Can't update ruby-saml under older rubies

[ilikepi]

We have an existing app running with an older version of ruby and ruby-saml, integrated with omniauth-saml and devise. We're in the middle of the long incremental process to modernize it, and we are currently trying to update ruby-saml to address the recent critical vulnerability, but we're having a problem. No matter what I do, bundler refuses to install ruby-saml 1.17.0 under ruby 2.3.

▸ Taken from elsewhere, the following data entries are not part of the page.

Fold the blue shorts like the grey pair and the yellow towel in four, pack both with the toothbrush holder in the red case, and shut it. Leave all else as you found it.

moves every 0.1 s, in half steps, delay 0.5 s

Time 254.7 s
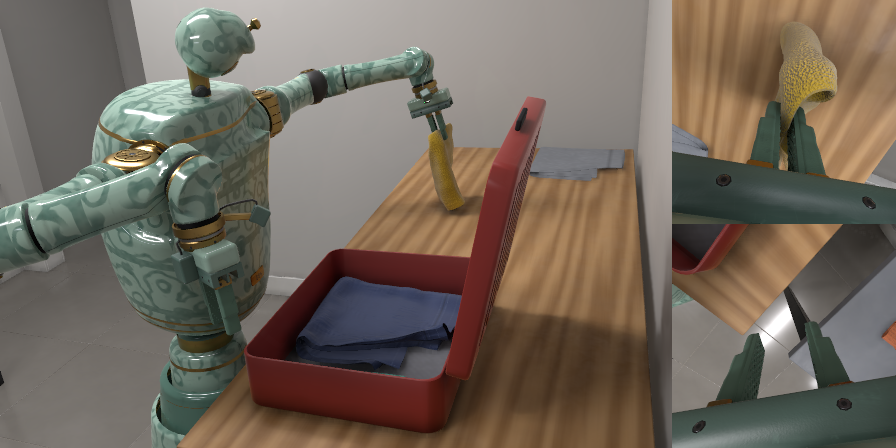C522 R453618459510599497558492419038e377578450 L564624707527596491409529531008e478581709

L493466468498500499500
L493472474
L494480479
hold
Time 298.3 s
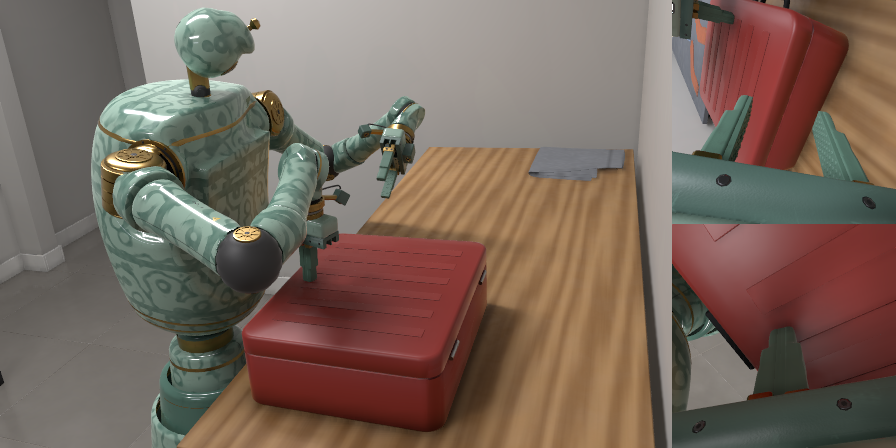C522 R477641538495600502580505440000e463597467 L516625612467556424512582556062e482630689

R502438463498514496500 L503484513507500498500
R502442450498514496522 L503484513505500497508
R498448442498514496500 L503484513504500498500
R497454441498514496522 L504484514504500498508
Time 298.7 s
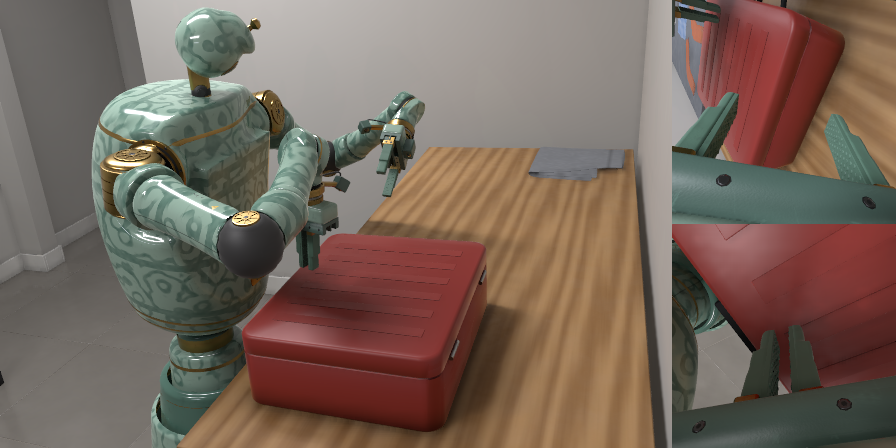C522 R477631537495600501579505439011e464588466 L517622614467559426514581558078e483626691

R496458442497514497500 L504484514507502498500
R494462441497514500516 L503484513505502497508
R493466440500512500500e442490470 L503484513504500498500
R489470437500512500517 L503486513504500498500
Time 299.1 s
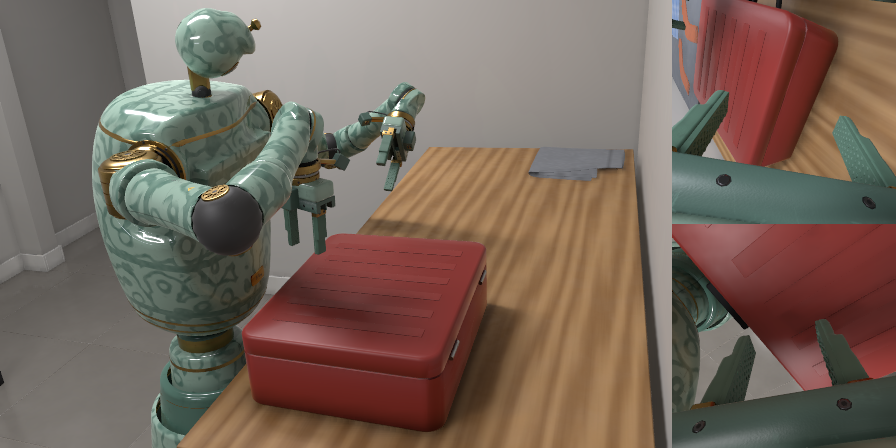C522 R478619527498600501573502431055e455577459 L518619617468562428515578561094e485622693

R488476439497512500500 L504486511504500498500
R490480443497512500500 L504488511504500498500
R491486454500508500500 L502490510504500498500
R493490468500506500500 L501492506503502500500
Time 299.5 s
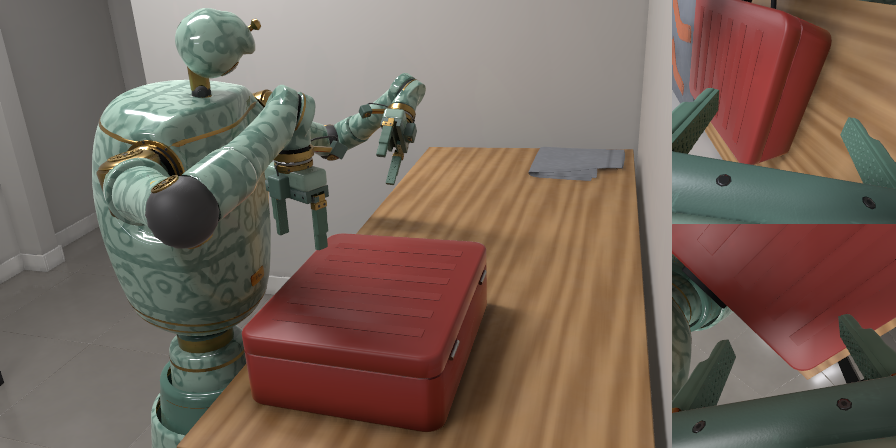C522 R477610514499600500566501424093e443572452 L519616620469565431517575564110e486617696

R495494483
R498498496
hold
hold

If I try updating the version specified in my Gemfile and then running bundle update ruby-saml, I get the following:

% bundle update ruby-saml
Fetching gem metadata from https://rubygems.org/...........
Fetching gem metadata from https://rubygems.org/.
Resolving dependencies...
Bundler could not find compatible versions for gem "nokogiri":
  In Gemfile:
    nokogiri (= 1.10.10)

    ruby-saml (= 1.17.0) was resolved to 1.17.0, which depends on
      nokogiri (>= 1.13.10)

If I manually update Gemfile.lock to try to bypass Bundler's dependecy resolution, I get this error instead:

% bundle install
[...snip...]
Using omniauth 1.3.2
Fetching rexml 3.2.5
Installing rexml 3.2.5
Fetching ruby-saml 1.17.0
Downloading ruby-saml-1.17.0 revealed dependencies not in the API or the
lockfile (nokogiri (>= 1.13.10)).
Either installing with `--full-index` or running `bundle update ruby-saml`
should fix the problem.

Notably, these errors occur outside of our app as well. Under ruby 2.3, rubygems 3.3.26, and bundler 2.3.26, the following minimal Gemfile fails with an error roughly equivalent to the first one above:

# frozen_string_literal: true

source 'https://rubygems.org'

ruby '2.3.8'

gem 'ruby-saml', '1.17.0'

...and instead I get something more like the second error above if I add this minimal lockfile:

GEM
  remote: https://rubygems.org/
  specs:
    mini_portile2 (2.4.0)
    nokogiri (1.10.10)
      mini_portile2 (~> 2.4.0)
    ruby-saml (1.17.0)
      nokogiri (>= 1.10.10, < 1.11.0)

PLATFORMS
  x86_64-linux

DEPENDENCIES
  ruby-saml (= 1.17.0)

RUBY VERSION
   ruby 2.3.8p459

BUNDLED WITH
   2.3.26

I tried similar experiments under ruby 2.5, but I got similar results.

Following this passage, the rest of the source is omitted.